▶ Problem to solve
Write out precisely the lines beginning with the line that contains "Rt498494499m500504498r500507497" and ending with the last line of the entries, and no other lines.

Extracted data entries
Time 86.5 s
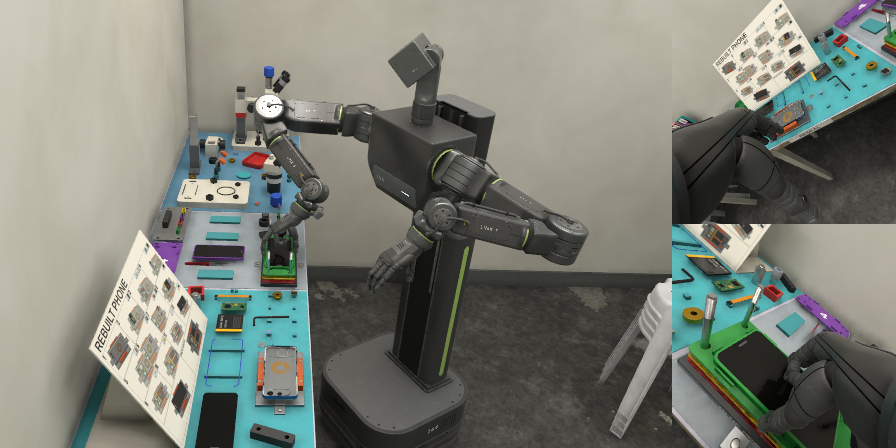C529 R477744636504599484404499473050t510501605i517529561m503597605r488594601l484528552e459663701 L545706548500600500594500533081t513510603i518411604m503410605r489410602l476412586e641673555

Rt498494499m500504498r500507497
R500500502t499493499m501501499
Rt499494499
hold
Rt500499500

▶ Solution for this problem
Rt498494499m500504498r500507497
R500500502t499493499m501501499
Rt499494499
hold
Rt500499500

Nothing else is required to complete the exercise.